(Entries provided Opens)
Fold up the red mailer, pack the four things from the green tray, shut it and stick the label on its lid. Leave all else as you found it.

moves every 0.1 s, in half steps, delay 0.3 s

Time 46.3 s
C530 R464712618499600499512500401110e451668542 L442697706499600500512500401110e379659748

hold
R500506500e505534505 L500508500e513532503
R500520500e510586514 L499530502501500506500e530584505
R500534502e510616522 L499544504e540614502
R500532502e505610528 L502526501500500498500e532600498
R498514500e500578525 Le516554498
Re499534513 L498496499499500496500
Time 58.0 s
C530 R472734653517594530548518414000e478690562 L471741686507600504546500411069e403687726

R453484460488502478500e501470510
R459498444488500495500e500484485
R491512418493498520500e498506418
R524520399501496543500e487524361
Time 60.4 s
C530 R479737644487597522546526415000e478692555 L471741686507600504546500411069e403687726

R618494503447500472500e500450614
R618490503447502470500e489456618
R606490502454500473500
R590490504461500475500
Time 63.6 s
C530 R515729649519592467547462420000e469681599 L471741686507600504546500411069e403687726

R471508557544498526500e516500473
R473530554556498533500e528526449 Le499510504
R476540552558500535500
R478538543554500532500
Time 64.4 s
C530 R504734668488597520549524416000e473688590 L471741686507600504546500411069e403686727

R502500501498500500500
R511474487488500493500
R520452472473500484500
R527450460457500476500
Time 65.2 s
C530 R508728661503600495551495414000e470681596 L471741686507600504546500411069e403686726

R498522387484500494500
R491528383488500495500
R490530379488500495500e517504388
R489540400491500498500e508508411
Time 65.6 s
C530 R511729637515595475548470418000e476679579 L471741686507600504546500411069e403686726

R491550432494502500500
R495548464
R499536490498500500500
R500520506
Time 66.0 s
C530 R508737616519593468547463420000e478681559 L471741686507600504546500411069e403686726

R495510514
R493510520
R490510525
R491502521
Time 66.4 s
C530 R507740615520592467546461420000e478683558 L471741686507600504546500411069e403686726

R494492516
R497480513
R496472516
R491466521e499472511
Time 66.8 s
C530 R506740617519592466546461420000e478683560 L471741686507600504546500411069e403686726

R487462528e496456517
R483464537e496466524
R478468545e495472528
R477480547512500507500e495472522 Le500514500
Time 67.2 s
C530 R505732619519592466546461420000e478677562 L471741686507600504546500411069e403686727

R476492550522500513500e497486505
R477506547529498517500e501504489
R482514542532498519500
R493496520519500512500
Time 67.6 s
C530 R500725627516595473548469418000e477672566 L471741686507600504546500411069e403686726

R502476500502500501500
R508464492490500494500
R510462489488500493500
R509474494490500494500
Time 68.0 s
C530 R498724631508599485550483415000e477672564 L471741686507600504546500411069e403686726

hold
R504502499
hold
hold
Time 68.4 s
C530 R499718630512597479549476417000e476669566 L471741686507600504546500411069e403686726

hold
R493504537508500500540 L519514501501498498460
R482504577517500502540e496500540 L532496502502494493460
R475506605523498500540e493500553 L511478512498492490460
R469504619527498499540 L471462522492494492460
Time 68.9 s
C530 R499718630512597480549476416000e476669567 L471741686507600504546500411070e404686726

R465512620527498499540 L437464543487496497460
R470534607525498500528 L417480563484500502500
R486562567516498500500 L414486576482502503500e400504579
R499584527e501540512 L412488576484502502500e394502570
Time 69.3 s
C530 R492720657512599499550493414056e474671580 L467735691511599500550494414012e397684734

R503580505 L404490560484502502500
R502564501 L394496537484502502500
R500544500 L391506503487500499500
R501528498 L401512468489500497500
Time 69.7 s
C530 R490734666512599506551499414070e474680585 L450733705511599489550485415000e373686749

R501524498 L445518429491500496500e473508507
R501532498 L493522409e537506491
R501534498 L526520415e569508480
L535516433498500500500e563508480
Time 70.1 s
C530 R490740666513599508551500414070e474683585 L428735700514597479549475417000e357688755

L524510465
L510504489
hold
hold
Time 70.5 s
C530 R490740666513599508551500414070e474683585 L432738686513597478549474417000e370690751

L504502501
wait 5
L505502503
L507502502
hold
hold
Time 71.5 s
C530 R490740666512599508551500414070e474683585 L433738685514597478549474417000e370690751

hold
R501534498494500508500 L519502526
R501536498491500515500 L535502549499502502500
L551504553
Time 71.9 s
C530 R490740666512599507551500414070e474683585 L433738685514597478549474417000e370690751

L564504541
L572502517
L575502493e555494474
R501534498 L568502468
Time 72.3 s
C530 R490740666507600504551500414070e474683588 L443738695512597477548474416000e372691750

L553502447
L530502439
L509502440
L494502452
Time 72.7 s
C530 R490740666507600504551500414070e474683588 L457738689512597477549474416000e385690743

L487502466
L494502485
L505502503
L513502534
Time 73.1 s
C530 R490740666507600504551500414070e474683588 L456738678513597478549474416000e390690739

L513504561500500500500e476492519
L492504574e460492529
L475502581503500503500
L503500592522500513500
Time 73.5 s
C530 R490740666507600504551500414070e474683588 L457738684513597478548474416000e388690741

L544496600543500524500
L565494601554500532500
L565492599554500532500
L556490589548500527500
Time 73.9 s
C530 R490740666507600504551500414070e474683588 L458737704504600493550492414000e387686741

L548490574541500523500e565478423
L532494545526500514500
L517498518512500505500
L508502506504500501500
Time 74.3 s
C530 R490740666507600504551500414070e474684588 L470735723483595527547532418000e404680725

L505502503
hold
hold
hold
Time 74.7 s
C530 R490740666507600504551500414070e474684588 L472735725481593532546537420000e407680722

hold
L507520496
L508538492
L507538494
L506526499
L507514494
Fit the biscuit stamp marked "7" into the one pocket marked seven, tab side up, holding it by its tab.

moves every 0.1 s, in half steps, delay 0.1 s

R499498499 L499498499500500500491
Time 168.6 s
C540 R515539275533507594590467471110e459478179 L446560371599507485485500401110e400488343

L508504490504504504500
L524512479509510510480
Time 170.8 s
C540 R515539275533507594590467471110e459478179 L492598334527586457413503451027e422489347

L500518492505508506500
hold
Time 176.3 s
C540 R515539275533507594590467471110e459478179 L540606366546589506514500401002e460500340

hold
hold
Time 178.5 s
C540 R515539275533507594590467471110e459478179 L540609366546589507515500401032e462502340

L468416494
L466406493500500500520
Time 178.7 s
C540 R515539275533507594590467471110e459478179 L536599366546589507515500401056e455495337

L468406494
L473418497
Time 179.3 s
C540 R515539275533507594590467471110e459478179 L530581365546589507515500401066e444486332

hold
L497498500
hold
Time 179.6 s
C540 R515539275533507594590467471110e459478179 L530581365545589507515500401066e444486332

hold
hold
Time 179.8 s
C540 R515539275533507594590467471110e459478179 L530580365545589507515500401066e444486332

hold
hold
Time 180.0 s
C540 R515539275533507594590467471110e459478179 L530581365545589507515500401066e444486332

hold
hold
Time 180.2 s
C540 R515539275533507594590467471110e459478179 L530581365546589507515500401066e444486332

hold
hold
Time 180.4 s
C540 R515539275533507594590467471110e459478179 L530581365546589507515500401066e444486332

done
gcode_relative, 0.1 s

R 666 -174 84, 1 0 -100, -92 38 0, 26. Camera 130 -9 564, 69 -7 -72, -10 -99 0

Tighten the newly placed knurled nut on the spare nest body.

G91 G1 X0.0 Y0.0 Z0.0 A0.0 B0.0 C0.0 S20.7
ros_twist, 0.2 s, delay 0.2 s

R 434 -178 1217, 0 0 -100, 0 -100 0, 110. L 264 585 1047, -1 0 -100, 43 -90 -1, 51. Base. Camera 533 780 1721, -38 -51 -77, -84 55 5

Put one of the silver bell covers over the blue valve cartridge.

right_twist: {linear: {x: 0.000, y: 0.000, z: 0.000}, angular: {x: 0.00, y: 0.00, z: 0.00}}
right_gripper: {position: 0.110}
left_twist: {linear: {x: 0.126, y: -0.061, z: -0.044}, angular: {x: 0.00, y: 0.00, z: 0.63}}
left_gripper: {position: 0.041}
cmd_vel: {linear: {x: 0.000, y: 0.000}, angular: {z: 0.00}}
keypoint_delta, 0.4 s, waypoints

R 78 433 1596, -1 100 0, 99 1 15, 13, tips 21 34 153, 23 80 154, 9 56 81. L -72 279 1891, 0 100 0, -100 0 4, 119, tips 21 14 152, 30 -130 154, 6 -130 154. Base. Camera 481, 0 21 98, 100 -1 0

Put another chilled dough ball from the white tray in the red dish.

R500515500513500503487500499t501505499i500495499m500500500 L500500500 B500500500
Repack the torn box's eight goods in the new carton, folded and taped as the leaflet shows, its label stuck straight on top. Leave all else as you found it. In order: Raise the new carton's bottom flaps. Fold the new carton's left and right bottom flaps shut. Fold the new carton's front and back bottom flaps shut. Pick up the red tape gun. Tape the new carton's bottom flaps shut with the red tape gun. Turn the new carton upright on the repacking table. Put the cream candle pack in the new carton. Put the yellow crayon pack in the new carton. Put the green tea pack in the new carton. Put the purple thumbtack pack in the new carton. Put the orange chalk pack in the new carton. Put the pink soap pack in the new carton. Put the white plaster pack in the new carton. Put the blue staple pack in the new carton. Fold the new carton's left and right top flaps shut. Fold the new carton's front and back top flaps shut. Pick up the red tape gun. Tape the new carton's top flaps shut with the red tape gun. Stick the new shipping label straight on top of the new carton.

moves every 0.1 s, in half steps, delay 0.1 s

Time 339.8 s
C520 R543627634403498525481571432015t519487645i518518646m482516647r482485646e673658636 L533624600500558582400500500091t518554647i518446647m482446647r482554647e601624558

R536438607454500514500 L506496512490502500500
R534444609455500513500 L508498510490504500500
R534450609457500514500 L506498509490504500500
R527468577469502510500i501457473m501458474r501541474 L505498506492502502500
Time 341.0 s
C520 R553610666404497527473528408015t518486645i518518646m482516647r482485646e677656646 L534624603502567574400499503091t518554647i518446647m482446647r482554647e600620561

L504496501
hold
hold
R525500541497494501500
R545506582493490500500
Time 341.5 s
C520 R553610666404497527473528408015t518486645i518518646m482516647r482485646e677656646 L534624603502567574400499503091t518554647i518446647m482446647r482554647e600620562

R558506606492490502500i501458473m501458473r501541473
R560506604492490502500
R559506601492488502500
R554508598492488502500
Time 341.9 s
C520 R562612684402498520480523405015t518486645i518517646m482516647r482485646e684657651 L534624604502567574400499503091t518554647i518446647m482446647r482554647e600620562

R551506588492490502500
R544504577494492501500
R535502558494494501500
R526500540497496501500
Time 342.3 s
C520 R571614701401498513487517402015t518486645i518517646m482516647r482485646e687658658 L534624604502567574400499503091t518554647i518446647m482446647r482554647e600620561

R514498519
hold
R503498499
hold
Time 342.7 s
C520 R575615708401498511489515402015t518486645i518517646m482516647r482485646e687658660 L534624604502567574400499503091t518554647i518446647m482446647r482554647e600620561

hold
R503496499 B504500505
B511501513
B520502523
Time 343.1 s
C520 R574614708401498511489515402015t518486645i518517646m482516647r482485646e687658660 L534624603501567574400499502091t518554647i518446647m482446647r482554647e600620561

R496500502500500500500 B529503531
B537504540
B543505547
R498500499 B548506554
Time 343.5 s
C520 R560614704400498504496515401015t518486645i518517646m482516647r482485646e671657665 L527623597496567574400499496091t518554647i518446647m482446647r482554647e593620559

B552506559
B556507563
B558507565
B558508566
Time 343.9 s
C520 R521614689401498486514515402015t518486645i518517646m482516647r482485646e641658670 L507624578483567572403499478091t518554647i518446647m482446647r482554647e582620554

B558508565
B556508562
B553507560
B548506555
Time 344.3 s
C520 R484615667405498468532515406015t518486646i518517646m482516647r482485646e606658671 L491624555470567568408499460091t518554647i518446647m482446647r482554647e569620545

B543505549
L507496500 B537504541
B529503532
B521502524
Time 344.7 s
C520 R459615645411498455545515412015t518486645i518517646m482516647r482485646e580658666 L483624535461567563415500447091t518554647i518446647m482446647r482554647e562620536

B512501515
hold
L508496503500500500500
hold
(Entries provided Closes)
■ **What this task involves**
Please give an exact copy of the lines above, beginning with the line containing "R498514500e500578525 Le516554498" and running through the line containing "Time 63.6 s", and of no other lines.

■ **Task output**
R498514500e500578525 Le516554498
Re499534513 L498496499499500496500
Time 58.0 s
C530 R472734653517594530548518414000e478690562 L471741686507600504546500411069e403687726

R453484460488502478500e501470510
R459498444488500495500e500484485
R491512418493498520500e498506418
R524520399501496543500e487524361
Time 60.4 s
C530 R479737644487597522546526415000e478692555 L471741686507600504546500411069e403687726

R618494503447500472500e500450614
R618490503447502470500e489456618
R606490502454500473500
R590490504461500475500
Time 63.6 s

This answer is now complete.